Obviously there is no literal dot and cross product for matrices, because dot and cross product are concepts relating to vectors in a certain vector space. However, if we specify which properties of the dot and cross product are "crucial", then we can indeed find operations of matrices which satisfy these "crucial" properties too.
For the dot product, one such way to define a "crucial" property is by the concept of the inner product. Given a vector space $V$, if there is an operation taking two elements $u,v\in V$ and maps it to an element of a field (most usually the real numbers $\mathbb R$), given by $\langle u,v\rangle \in \mathbb R$, and furthermore this operation satisfies certain properties, then it is said to be an inner product. These properties are listed in the Wikipedia page: essentially, we require
- Conjugate symmetry. $\langle u,v\rangle=\overline{\langle v,u\rangle}$ for all $x,y\in V$. (If the inner product is real valued, then this is just $\langle u,v\rangle=\langle v,u\rangle$.)
- Linearity in the first argument. $\langle au,v\rangle=a\langle u,v\rangle$ for all $u,v\in V$ and scalar $a$ in the underlying field, and $\langle u_1+u_2,v\rangle=\langle u_1,v\rangle+\langle u_2,v\rangle$ for all $u_1,u_2,v\in V$.
- Positive-definite. $\langle v,v\rangle>0$ for all nonzero $v\in V$.
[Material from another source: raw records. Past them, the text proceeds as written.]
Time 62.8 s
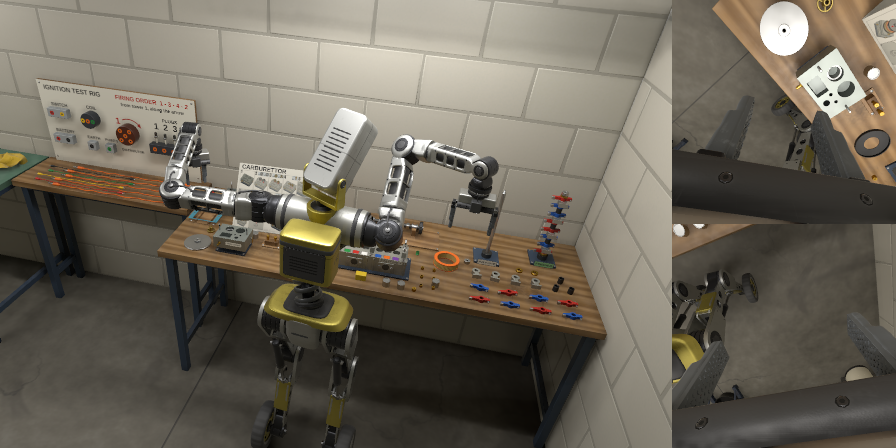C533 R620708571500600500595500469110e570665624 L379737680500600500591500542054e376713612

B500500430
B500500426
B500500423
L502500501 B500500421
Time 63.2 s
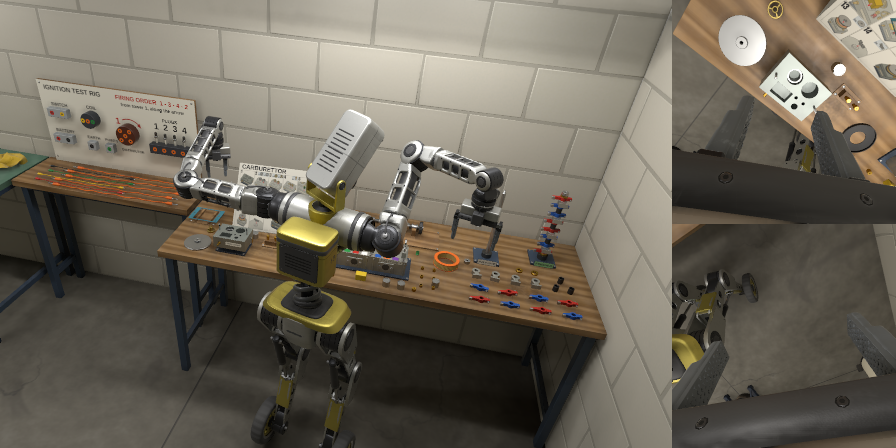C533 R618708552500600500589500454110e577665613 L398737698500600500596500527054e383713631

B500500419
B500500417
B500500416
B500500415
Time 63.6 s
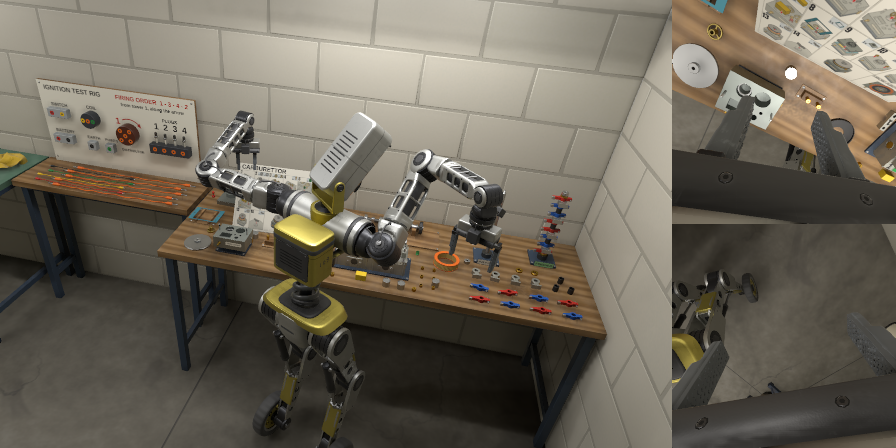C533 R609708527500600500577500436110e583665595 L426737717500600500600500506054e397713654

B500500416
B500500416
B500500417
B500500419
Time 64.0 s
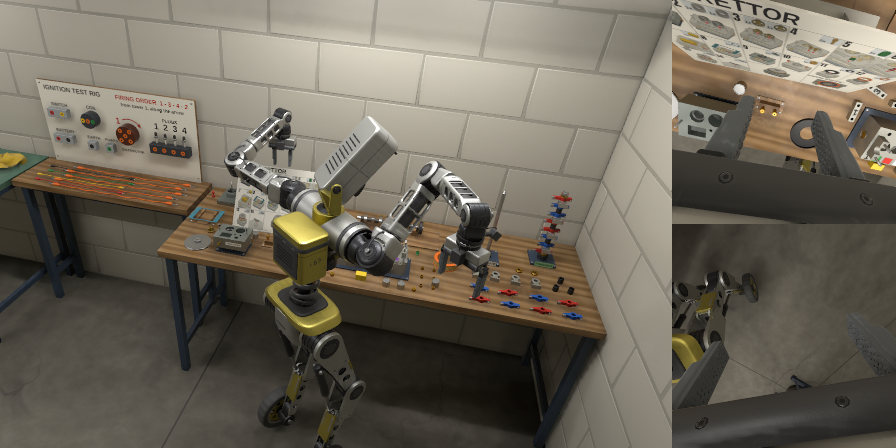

I will not go into the deeper reasons why we require these axioms or find them useful, but in essence this is what we have distilled to be an important property of the dot product (you can verify that the dot product is indeed an inner product). Hence any inner product is in this sense a generalisation of the dot product into other contexts, which share similar properties. In the case where we are working with matrices, there is the so-called Frobenius inner product.
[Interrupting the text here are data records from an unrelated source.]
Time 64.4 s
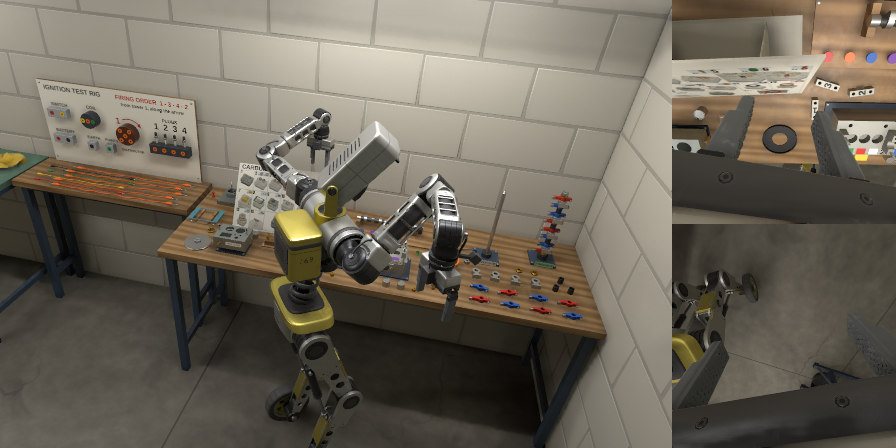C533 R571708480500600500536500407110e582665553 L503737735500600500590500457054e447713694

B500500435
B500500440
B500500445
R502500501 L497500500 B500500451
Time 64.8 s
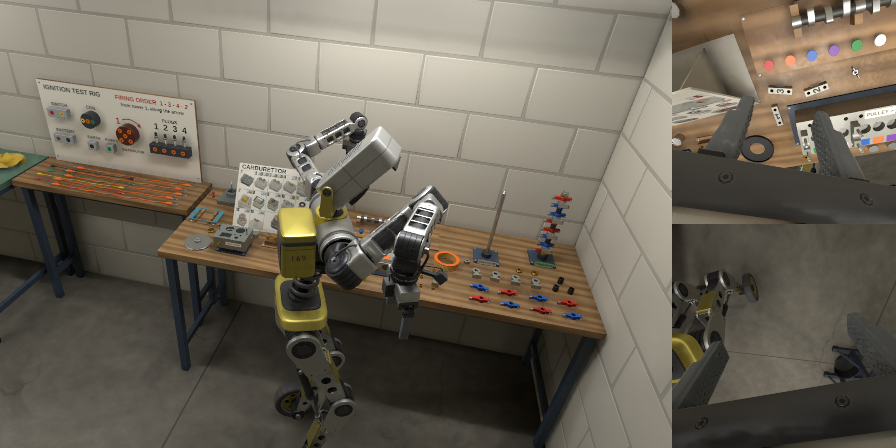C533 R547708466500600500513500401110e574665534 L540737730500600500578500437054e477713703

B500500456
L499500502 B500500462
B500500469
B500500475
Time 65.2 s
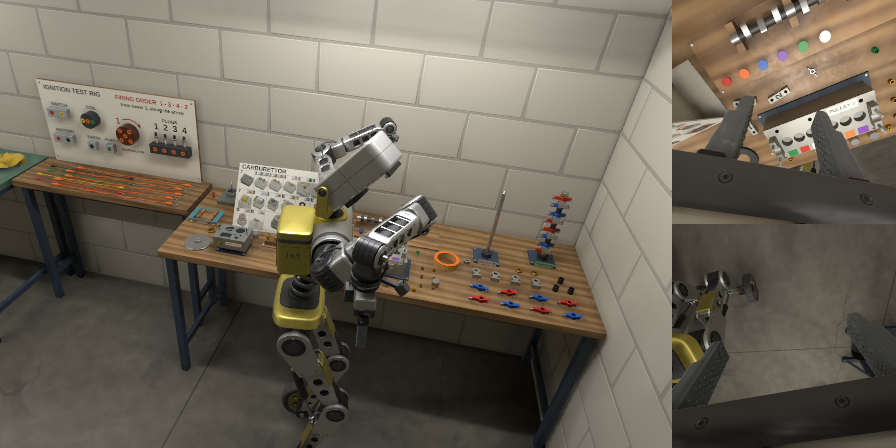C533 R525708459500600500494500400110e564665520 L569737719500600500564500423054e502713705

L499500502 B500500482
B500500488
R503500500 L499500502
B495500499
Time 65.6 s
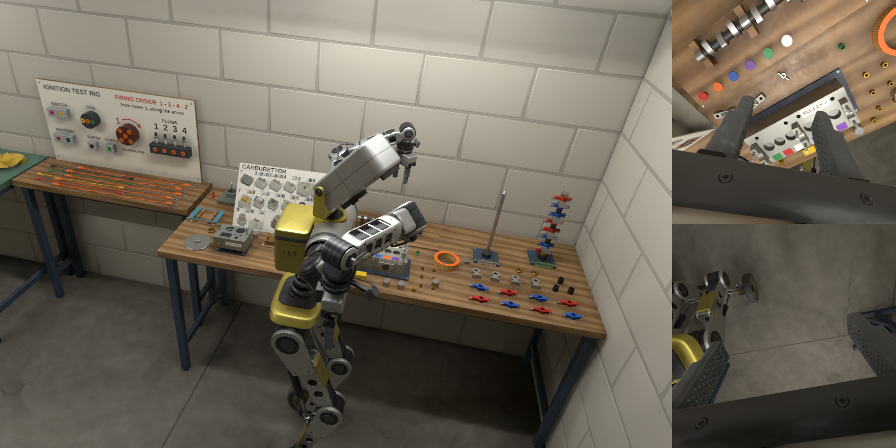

The cross product is harder to generalise. Even working just within vectors and not going into matrices, the cross product doesn't really make sense outside of dimensions $3$ and $7$ (the reason is explained here). However, there is some way to generalise the cross product if we throw away some familiar properties, and the most useful such generalisation is the concept of the wedge product.
In conclusion, no literal dot and cross products exist for matrices because they are concepts defined for vectors. But if we decide to keep some properties (by using them as defining axioms), and are okay with throwing away some others, then we can end up with analogues or generalisations of the dot and cross product for matrices. How useful these are and whether they can be considered "truly" faithful to the dot and cross product will depend on what you're trying to do.